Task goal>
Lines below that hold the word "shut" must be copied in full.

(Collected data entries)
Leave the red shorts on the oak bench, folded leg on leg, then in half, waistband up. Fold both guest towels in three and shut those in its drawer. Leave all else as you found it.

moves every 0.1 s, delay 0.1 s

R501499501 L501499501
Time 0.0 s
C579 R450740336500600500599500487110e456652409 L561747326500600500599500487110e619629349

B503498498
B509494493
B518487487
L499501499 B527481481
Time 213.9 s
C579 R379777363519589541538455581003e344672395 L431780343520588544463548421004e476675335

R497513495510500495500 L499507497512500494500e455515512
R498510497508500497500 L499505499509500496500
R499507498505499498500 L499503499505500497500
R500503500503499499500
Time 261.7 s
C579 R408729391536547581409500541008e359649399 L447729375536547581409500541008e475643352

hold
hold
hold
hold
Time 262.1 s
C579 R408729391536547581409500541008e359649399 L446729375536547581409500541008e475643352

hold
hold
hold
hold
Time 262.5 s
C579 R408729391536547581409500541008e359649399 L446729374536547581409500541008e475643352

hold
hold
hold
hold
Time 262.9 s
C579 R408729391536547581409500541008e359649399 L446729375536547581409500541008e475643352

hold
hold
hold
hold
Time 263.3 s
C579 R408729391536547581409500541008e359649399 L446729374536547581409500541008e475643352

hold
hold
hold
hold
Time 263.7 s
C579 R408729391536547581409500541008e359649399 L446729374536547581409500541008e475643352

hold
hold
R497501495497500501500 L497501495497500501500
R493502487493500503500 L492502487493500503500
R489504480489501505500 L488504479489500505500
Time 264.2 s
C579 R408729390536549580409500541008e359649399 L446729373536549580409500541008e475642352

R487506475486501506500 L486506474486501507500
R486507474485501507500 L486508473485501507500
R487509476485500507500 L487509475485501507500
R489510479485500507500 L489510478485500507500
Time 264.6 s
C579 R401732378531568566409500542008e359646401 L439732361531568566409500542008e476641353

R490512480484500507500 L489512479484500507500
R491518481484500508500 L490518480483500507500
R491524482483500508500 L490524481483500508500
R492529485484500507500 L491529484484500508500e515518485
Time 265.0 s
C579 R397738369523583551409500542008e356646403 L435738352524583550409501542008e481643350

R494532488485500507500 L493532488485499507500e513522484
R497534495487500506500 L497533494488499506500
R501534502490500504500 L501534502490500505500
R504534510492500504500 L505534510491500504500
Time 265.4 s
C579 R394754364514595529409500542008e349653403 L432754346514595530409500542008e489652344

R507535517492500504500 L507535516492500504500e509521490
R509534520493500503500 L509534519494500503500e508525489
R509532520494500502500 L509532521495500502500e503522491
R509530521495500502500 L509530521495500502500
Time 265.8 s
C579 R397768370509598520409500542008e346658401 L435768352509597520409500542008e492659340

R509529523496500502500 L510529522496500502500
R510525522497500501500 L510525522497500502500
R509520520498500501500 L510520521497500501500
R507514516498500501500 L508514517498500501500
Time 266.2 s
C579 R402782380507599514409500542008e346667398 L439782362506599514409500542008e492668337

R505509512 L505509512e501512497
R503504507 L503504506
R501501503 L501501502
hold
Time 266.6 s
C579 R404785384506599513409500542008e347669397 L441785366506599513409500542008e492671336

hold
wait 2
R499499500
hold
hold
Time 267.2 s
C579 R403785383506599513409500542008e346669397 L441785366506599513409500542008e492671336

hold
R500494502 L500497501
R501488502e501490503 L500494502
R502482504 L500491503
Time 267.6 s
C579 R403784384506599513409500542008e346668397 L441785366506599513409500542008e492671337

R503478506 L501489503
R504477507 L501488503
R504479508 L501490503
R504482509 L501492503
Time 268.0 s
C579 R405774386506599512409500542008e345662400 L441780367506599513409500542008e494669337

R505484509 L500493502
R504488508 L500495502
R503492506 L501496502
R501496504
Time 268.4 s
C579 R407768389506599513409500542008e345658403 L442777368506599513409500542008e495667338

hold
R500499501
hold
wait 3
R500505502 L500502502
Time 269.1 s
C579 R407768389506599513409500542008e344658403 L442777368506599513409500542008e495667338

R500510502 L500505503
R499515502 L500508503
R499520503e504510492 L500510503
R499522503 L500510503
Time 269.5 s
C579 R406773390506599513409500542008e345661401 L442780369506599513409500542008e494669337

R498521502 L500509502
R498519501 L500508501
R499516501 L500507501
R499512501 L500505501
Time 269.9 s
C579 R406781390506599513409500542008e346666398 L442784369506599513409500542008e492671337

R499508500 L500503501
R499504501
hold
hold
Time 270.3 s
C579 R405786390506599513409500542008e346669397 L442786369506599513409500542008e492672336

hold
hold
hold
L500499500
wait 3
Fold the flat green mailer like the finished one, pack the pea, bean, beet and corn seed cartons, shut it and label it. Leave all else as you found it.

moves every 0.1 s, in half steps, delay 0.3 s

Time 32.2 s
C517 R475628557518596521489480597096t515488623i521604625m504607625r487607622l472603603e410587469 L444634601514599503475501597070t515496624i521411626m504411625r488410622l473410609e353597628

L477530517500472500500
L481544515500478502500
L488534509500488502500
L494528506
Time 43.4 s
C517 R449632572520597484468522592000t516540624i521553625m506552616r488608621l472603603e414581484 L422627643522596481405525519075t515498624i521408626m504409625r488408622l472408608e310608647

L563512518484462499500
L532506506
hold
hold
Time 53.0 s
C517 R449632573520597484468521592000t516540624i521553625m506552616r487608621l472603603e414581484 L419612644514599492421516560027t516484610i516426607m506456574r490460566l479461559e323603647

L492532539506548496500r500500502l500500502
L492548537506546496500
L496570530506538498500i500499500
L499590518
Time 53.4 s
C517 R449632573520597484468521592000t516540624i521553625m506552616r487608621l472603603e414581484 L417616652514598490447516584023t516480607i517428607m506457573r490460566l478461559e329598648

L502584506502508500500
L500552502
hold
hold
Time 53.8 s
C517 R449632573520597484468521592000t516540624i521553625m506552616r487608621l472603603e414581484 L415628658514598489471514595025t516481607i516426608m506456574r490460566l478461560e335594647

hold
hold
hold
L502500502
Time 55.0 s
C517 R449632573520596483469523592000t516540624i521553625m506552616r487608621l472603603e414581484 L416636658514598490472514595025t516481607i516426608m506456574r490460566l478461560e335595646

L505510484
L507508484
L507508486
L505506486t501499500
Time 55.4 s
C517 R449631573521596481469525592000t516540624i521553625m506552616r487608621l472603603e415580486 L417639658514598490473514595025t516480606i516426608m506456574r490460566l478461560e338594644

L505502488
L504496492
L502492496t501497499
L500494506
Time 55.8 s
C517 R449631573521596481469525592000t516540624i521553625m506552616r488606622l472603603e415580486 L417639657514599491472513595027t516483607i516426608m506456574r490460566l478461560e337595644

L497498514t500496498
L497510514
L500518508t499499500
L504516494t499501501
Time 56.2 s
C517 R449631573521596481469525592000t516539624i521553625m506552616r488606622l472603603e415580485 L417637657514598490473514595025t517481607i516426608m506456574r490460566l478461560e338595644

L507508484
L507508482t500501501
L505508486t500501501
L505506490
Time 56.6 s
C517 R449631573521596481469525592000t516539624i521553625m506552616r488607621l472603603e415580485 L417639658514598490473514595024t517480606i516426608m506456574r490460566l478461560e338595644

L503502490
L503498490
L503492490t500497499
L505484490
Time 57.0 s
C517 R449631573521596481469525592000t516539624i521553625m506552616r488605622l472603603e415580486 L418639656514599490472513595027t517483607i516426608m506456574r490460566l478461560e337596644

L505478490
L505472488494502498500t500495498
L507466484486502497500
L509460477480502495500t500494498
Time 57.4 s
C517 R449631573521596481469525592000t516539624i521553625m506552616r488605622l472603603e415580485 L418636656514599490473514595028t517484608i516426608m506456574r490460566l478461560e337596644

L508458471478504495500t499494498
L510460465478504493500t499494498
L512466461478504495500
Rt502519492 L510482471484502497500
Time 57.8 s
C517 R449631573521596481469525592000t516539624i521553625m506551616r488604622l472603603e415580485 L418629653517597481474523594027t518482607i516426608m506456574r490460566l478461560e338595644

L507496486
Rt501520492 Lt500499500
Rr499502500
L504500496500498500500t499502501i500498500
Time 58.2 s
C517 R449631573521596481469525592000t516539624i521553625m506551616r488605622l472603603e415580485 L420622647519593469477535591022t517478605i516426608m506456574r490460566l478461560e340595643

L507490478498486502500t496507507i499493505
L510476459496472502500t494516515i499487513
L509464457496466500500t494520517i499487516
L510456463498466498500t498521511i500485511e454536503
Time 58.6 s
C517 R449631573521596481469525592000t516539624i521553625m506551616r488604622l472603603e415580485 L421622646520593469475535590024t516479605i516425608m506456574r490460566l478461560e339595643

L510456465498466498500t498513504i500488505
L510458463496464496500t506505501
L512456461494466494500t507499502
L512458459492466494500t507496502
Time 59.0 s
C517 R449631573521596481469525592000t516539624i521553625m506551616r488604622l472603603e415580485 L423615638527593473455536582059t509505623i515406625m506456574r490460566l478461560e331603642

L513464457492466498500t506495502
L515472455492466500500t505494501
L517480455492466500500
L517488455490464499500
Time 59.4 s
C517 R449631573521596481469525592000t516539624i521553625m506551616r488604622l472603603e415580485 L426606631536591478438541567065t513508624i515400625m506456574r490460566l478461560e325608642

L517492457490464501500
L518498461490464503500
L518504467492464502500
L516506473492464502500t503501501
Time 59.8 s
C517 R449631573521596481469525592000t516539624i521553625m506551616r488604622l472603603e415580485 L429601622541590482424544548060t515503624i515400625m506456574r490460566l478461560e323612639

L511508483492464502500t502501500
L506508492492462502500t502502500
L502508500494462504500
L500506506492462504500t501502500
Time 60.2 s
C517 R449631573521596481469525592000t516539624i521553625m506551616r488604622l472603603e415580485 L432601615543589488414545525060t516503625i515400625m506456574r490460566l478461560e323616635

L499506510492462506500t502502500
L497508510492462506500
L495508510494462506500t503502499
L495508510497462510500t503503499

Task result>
Leave the red shorts on the oak bench, folded leg on leg, then in half, waistband up. Fold both guest towels in three and shut those in its drawer. Leave all else as you found it.
Fold the flat green mailer like the finished one, pack the pea, bean, beet and corn seed cartons, shut it and label it. Leave all else as you found it.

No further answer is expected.